1649 – 1650, alors que la peste fait des ravages dans les villes voisines, plusieurs familles de ces centres viennent chercher asile dans le terroir de La Cadière que le fléau n’atteint pas, grâce aux précautions sanitaires et à la vigilance des magistrats qui assignent à ces émigrants les huttes de la Madrague pour y purger la quarantaine.

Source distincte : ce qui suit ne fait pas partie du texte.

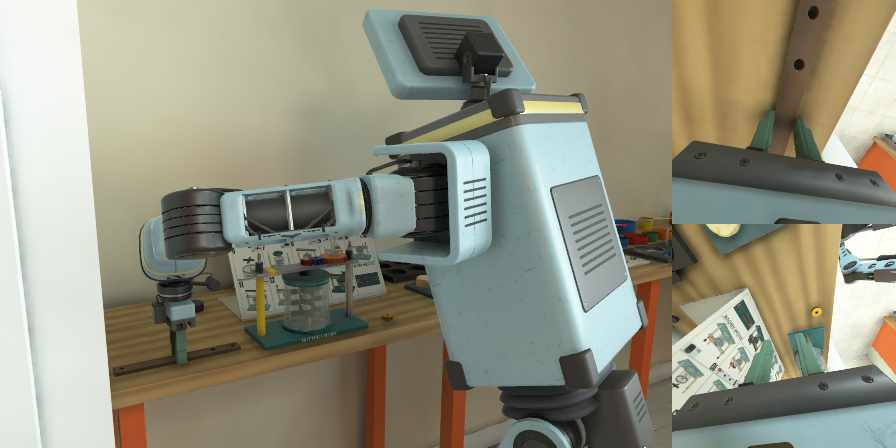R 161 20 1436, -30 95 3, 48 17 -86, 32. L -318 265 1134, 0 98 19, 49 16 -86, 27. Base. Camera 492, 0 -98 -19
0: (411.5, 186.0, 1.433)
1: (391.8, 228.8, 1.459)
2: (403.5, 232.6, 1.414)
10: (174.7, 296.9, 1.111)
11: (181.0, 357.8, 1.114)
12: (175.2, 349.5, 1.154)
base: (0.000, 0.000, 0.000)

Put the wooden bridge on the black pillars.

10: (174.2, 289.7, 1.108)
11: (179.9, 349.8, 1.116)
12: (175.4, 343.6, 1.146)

1657 : Ouverture de la porte Mazarine avec l’autorisation de Mazarin. Le 17 novembre, le Cardinal Mazarin, alors abbé de Saint-Victor donne l’autorisation d’ouvrir dans les remparts une nouvelle porte (la porte Mazarine). 1673 : construction d’un premier réservoir « pour tenir les eaux qui viennent de la fontaine de Candis et pour se rendre de la serve à la fontaine qui coule en dessous de la place ». En 1666, Pierre de Puget, évêque de Marseille, limite les prérogatives de la Maison du Saint Esprit.
Une délibération des Consuls, en 1680, règle l’organisation des processions aux chapelles rurales. A cette époque grâce aux nombreux ecclésiastiques prédicateurs éminents et moines, le village devient un centre intellectuel pour la région. C’est en 1686 qu’une transaction entre la famille de Boyer de Bandol et l’Abbé de Saint Victor pour la création d’un bourg et son érection en paroisse. C’est le prélude à la naissance de Bandol.
1715 : La Cadière est amputée d’une partie de son territoire pour créer la commune de Bandol. L’acte de fondation de Bandol date de 1715. (Il est question pour la première fois des vins de Bandol). Ce quartier rural, dans tous les textes anciens, porte successivement différentes dénominations dont : Bendorinum 1343 – Bendorin 1414 – Bendor 1613 – Bandol 1715. En 1749, Bandol est séparé définitivement de la commune de La Cadière et acquiert son indépendance.
1720 – 1721, la peste qui ravage la Provence atteint Bandol, mais une nouvelle fois épargne l’agglomération de La Cadière. En 1742, l’autorisation est donnée par le Seigneur Abbé de Saint Victor de construire un cimetière au quartier rural de Saint-Cyr. 1763-1767 : construction d’un deuxième réservoir d’eau. 1770 (ou quelques années avant) : construction du « moulin des aires », il a été acquis par la commune en 1985, il est situé sur l’actuel terrain de jeu de « La Tour ». Le dernier Abbé de Saint Victor et en même temps le dernier seigneur temporel et spirituel de La Cadière, est un prince de Lorraine, mort en 1788.
Révolution et naissance du conseil municipal
En 1790, la cohabitation cléricale et seigneuriale cède la place à une municipalité élue : la première élection (7–8 février) instaure le conseil municipal moderne et le rôle du maire élu pour la commune naissante.
1793 – 1794 – 9 Floréal, 9 Ventose An II de la République : les biens de l’Église et des émigrés deviennent biens nationaux. Le procès verbal de l’inventaire des vases sacrés et autres argenteries des chapelles de La Cadière est dressé, et ceux-ci sont vendus au district du Beausset.
L’église de Saint-Cyr est érigée en paroisse en 1808 et en 1825, les hameaux de Saint-Cyr et des Lecques forment une commune indépendante.
Époque contemporaine : entre modernisation et renouveau
Les XIXᵉ et XXᵉ siècles sont marqués par l’aménagement de l’eau, l’éducation et la vie associative : Quatre réservoirs édifiés entre 1673 et 1852 assurent l’alimentation en eau.
1825 : Saint-Cyr-sur-Mer se détache, réduisant le territoire communal. Les associations de Pénitents, supprimées en 1790, sont réorganisées à La Cadière en 1825. Les corporations de métiers existent dans l’agglomération depuis le XVI° siècle.
1852 : décision de construire le quatrième réservoir ; les réservoirs sont encore utilisés actuellement. 1889 : l’école primaire s’installe dans les nouveaux locaux de la rue Paul Bert. 1935 : les jeunes de la commune réalisent le terrain de football et créent l’Union Sportive Cadiérenne. 1976 : construction du Foyer Logement sur l’emplacement de l’ancien hôpital Sainte-Marthe etc…
1889 : installation de l’école primaire dans la rue Paul Bert. 1935 : création du stade et de l’Union Sportive Cadiérenne.